Central Bradford around 1865, showing proposed street improvements

X41 BRA c.1865 PLA

Size: 18” * 27”    Material: Paper

Scale: unk           Condition: good

The Local Studies Library reserve collection of maps has a series of plans closely resembling this, which seem to deal with street improvements or civic land purchases. A date of c.1865 for this plan (Melcalf v. the Corporation) was suggested by my unknown predecessor who clearly studied it many years ago. The date is not written on the plan itself, but is the suggested date plausible? Certainly it is: St. George’s Hall is present, so the plan is later than 1853, but the present Wool Exchange building has not been constructed, so the plan is earlier than 1867.

I assume that the Bradford borough planning office kept a series of up to date maps of the town centre, on which proposed changes could later be overdrawn. To illustrate this point I’ll include a detail from another town centre corporation plan; it is similar in many respects to the first, except that now the new Wool Exchange is now in position and the name of the ‘complainant’ has changed.

My predecessor names the first axample as ‘Metcalf v. the Corporation: draft plan B’ which suggests he or she had additional information. I had some hope of establishing who Metcalf (or Metcalfe) was, although it seems to have been a rather common surname in mid-nineteenth century Bradford. Several men of this name were contemporary contractors, brick-makers, and masons who were all feasible as small land-owners. But here my research started to unravel. Which spelling of the surname was correct? What was the gender of ‘Metcalf’?

Initially I thought I had found an easy answer. There is a report in the Bradford Observer of July 1864 that seemed to shed some light on the problem.
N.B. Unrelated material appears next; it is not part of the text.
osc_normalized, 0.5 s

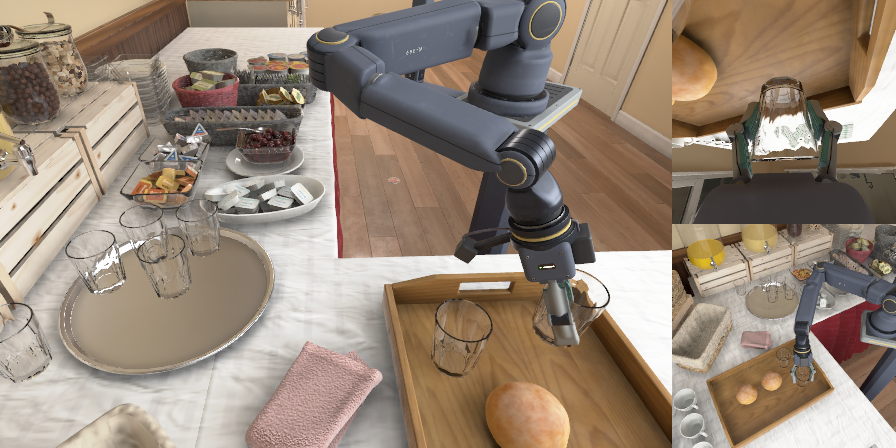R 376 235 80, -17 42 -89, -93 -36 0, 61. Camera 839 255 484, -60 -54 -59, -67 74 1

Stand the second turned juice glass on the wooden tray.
It was clear that Bradford Corporation proposed a number of street improvements, and a commissioner (a Mr Robert Morgan) was appointed to inquire into them. This was seemingly a necessary step to give proper legal authority to the scheme. In the event he was happy with everything except ‘a small wedge at the bottom of Kirkgate owned by Miss Metcalfe’.
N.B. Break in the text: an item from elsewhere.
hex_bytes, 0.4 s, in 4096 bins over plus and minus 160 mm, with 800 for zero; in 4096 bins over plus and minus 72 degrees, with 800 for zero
Unfortunately she was a Metcalfe, and we really need a Metcalf without the terminal ‘e’. Also ‘a wedge at the bottom of Kirkgate’ does not really fit the plot on which the surname is written on the plan. At this time it was quite usual to refer to a woman of substance, in the newspapers or directories, as Miss X or Mrs Y, without employing a first name. This practice, which seems rather demeaning, is also not very helpful for subsequent historians. Ideally, one of the 46 women with this surname in the 1861 census would be a single adult lady, who is not a textile worker, servant or in a poor house resident. Unfortunately, nobody meeting these criteria appears. The contemporary directories do not provide an exact match either: so there, for the moment, the matter must rest.
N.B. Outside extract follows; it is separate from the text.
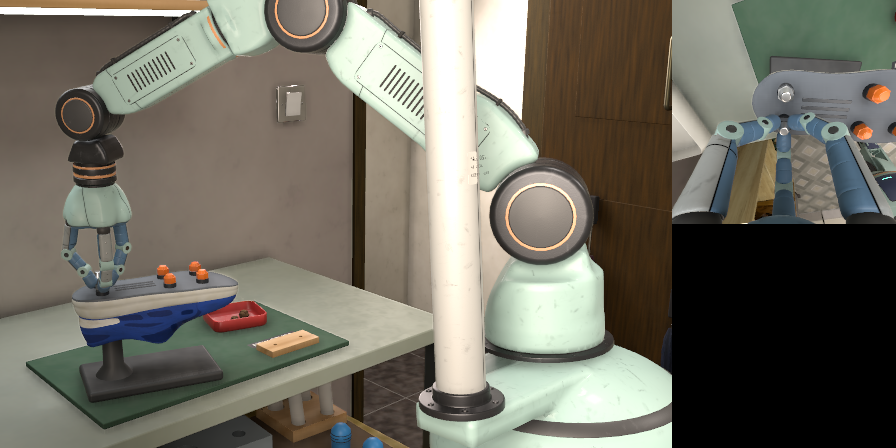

All is not lost. I expect our plan of street improvements was produced for very much the same reason as the one drawn up in July 1864, and I certainly do now understand the whole process better. The plan also allows us to wander through the city centre over 150 years ago, visiting the yards and courts of old Bradford. Can you find the famous Bowling Green Inn? Or the police station? And where would you catch a train to Shipley, or end up if you tried to take the journey without a ticket?